The Nigerian National Petroleum Company (NNPC) Limited has announced the signing of a settlement agreement facilitating the divestment of ExxonMobil’s stake in Mobil Producing Nigeria Unlimited (MPNU) to Seplat Energy Plc after
The $1.28 billion deal, first announced in February 2022, has been entangled in regulatory hurdles for over two years.
According to a statement released on Thursday by NNPC, the agreement involves MPNU, Mobil Development Nigeria Inc., and Mobil Exploration Nigeria Inc.
With the signing of the settlement agreement, Nigeria could add at least 700,000 barrels per day (bpd) to its current daily crude oil production volume, to hit about two million bpd before the end of the year.

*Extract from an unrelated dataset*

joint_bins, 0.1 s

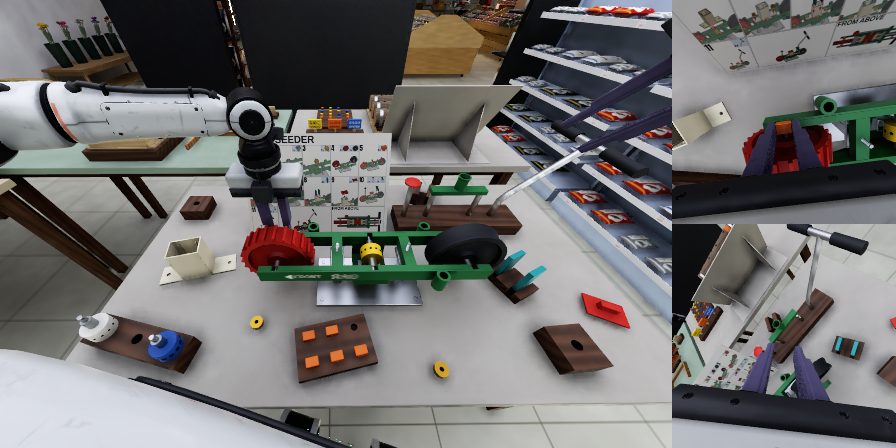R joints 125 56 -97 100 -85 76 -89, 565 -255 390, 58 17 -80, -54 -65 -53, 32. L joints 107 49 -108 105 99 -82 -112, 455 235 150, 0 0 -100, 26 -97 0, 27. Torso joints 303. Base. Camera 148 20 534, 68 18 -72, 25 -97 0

“Settlement agreement between NNPC Ltd. and Mobil Producing Nigeria Unlimited, Mobil Development Nigeria Inc., and Mobil Exploration Nigeria Inc. signed regarding the proposed divestment of a 100 per cent interest in Mobil Producing Nigeria Unlimited to Seplat Energy Offshore Limited,” NNPC stated.
This development comes after a directive from President Bola Tinubu to the Ministry of State for Petroleum Resources (Oil) and NNPC on May 28 to resolve the divestment issue that had stalled the Seplat and ExxonMobil deal for over two years.
Tinubu had assured the ExxonMobil delegation that the federal government was committed to resolving the divestment issues between NNPC and Seplat Energy.
Minister of State for Petroleum Resources (Oil), Heineken Lokpobiri stated, “Mr. President has given a clear directive to the NNPC GCEO and I to resolve the issue of divestment, and we are doing whatever we can to achieve that.”
Lokpobiri had earlier revealed that Nigeria lost $34 billion in the last two and a half years due to the fall in production from the assets being divested by ExxonMobil to Seplat Energy, as assets declined from 600,000 barrels per day (bpd) to current 120,000bpd, leaving a shortfall of 480,000bpd, which he said amounted to $34 billion loss at a conservative $80 per barrels, in the last two and a half years.
In February 2022, Seplat announced an agreement to acquire ExxonMobil’s 40 per cent stake in MPNU, expecting the transaction to be completed in the second half of the year. However, on May 19, 2022, the Nigerian Upstream Petroleum Regulatory Commission (NUPRC) declined to approve Seplat’s proposed acquisition, citing “overriding national interest.”
Two months later, Seplat reported that NNPC had secured a court injunction preventing ExxonMobil from selling its assets in Nigeria. This opposition led former President Muhammadu Buhari to reverse his initial authorization for the acquisition on August 10, 2022, shortly after granting approval.
Amid the delay in securing approval, Seplat extended the share sale and purchase agreement (SSPA) with ExxonMobil for the acquisition of its stake in MPNU in May 2023. On May 17, Seplat indicated progress in acquiring MPNU assets, and a week later, the company extended the SSPA again.
This is as ExxonMobil is reducing its presence in Africa’s biggest oil-producing country, shrinking its office space and scaling back operations in the country.
Exxon has reportedly vacated its large office in Lagos, opting for a smaller, more centralised location. Similar downsizing is expected in other Nigerian cities where the company has a presence.
According to Reuters, Exxon is relocating staff from the 12-floor Mobil House, reportedly leased at the cost of $10 million annually, to a six-floor office building 22 kilometres away in the upscale Ikoyi area, built to accommodate half the personnel working at the former offices.
“The new office leaves no one in doubt about its future plans for Nigeria,” a staff member of the company told Reuters.
The exact number of employees affected by the office closures is unclear, but the move is likely to result in job losses and a smaller overall footprint for Exxon in the country.
ExxonMobil has been operating in Nigeria for over 50 years and is one of the largest oil producers in the country. The company’s scaling back is likely to have a significant impact on the Nigerian oil and gas sector, as well as the broader economy.
Industry analysts suggest that Exxon’s decision is part of a wider trend among international oil companies (IOCs) in Nigeria. Many IOCs are facing pressure to reduce costs and streamline operations, leading to a shift towards smaller, more efficient teams.
The long-term impact of Exxon’s downsizing on the Nigerian oil and gas sector remains to be seen. However, the move underscores the challenges facing the industry and the need for adaptation in the current economic climate.